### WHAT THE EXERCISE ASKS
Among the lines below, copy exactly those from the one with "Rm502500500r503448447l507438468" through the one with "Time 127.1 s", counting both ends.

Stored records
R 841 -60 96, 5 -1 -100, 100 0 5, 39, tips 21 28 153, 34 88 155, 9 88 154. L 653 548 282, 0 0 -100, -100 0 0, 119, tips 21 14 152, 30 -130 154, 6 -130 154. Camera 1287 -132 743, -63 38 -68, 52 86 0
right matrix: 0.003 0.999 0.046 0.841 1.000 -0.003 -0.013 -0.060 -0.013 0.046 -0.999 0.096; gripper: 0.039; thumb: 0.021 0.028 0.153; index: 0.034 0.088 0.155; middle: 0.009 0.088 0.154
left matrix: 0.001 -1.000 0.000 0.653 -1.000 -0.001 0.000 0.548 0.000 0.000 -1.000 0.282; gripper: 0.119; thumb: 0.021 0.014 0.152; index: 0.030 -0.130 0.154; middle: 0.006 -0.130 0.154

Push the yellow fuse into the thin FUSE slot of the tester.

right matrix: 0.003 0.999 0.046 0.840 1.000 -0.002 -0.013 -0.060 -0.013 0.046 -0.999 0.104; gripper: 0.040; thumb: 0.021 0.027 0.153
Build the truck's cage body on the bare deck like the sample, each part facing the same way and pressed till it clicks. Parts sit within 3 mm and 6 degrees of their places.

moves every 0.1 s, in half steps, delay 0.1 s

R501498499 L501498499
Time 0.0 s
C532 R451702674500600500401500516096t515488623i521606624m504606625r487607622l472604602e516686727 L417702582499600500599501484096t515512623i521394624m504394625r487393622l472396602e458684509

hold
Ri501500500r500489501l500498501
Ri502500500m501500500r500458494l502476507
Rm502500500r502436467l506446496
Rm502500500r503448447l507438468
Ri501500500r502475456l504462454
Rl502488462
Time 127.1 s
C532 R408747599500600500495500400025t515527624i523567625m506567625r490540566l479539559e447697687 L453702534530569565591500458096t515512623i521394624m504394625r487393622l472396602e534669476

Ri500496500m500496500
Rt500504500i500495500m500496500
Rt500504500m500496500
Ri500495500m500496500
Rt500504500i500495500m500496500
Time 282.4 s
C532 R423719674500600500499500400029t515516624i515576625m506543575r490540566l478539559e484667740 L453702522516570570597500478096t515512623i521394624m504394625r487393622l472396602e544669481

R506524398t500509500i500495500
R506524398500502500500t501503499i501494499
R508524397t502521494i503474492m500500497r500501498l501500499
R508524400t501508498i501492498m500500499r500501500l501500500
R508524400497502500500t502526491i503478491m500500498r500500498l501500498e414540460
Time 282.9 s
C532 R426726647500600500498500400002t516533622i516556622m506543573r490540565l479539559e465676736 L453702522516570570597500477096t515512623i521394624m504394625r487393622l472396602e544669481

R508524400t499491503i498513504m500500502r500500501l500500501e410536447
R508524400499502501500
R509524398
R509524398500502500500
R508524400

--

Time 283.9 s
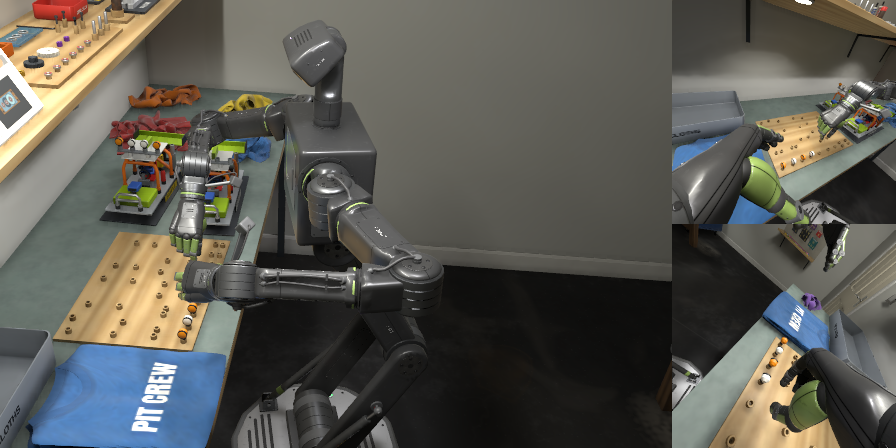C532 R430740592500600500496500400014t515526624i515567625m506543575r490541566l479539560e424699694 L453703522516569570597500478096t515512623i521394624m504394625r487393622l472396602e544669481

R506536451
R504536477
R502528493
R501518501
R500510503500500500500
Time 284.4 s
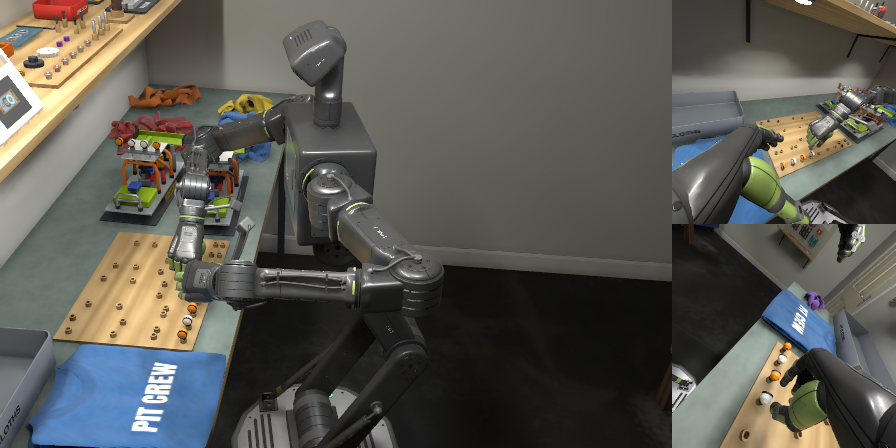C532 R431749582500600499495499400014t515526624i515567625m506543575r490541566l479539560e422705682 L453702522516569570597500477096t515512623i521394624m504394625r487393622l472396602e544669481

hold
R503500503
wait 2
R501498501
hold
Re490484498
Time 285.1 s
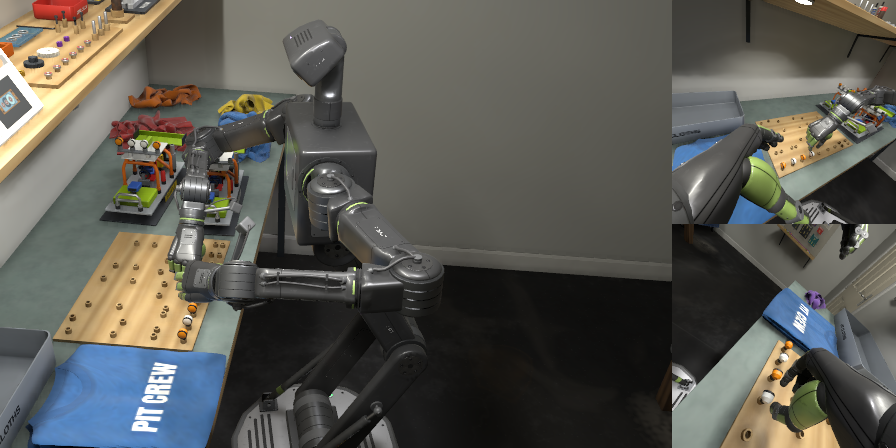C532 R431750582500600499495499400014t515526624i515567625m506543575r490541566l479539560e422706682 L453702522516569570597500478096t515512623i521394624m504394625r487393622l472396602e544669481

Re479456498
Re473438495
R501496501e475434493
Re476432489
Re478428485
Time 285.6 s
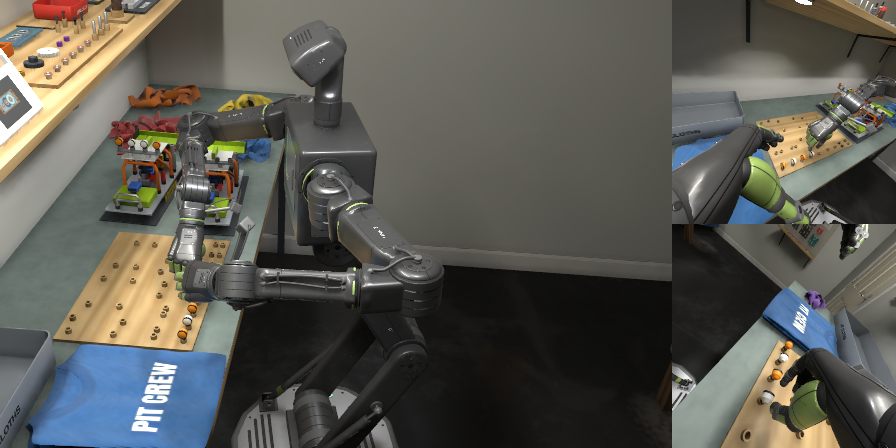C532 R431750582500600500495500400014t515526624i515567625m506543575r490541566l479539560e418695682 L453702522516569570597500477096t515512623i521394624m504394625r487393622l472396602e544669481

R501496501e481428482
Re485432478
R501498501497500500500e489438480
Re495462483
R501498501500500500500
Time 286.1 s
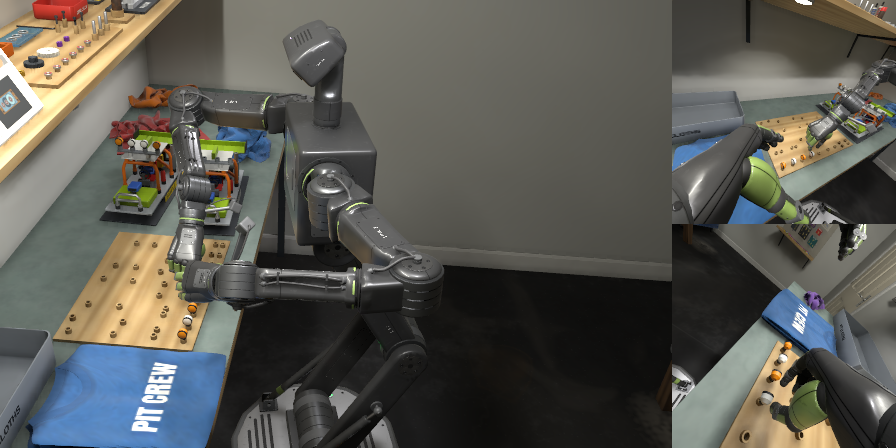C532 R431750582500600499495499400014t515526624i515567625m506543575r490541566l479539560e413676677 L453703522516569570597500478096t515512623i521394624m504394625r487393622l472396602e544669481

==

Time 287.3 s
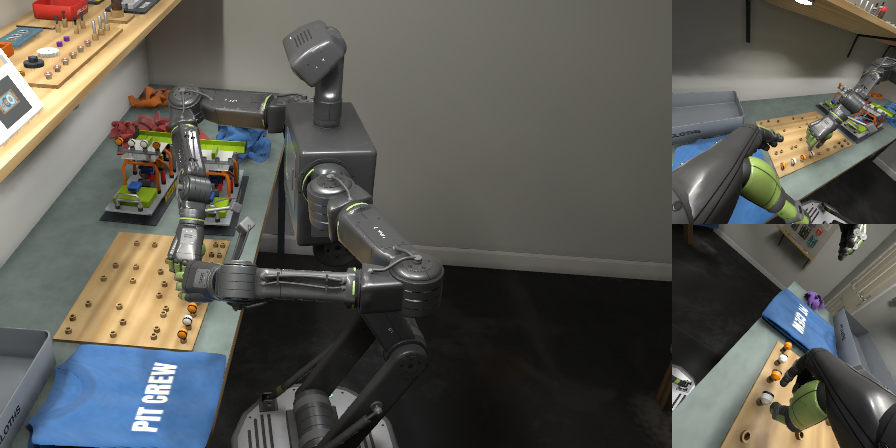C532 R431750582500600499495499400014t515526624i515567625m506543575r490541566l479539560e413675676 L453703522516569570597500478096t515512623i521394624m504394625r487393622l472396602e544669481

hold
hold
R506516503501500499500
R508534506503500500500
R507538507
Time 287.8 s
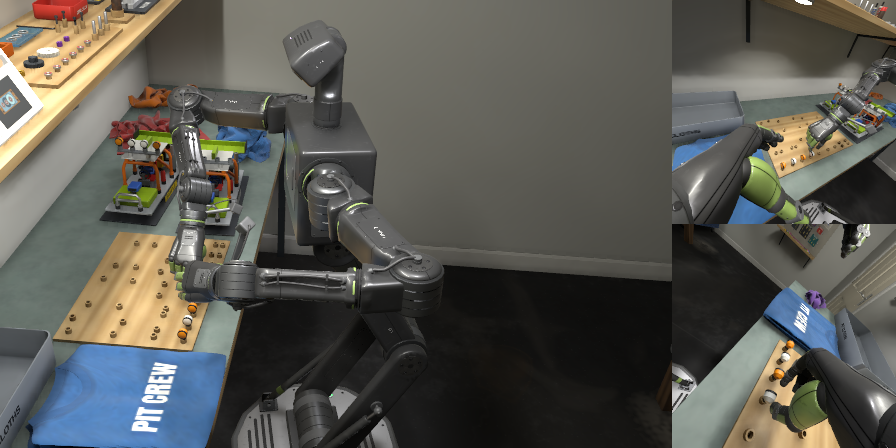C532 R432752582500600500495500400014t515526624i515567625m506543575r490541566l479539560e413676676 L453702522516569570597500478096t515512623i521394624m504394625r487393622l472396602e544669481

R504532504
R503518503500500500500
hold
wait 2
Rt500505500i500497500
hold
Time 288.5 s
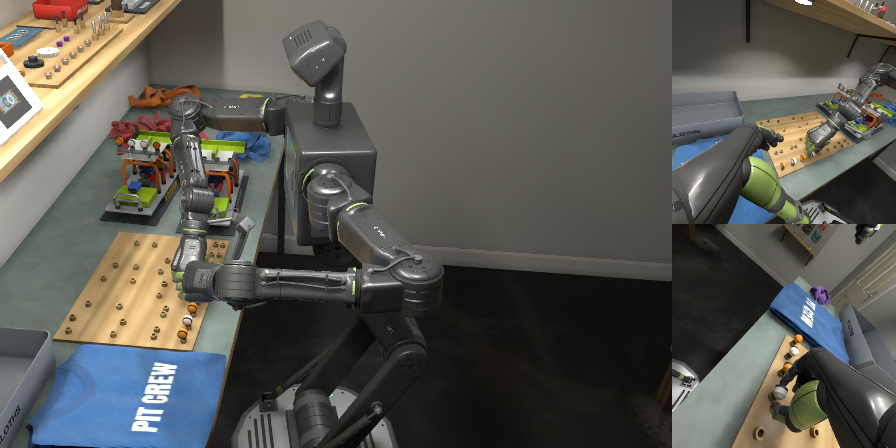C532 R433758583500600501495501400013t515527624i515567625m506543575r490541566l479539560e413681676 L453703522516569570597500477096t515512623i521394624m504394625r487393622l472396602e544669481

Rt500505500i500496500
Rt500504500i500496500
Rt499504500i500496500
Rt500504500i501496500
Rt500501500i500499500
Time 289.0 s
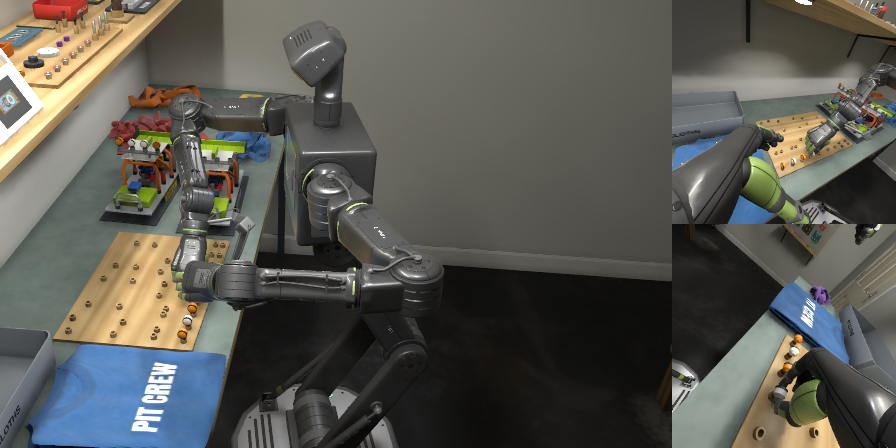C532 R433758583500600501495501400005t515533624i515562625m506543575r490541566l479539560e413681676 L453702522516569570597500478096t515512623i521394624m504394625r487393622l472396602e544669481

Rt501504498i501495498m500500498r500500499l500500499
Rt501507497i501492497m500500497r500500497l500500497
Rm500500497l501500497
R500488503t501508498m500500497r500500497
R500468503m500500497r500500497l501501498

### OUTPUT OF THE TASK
Rm502500500r503448447l507438468
Ri501500500r502475456l504462454
Rl502488462
Time 127.1 s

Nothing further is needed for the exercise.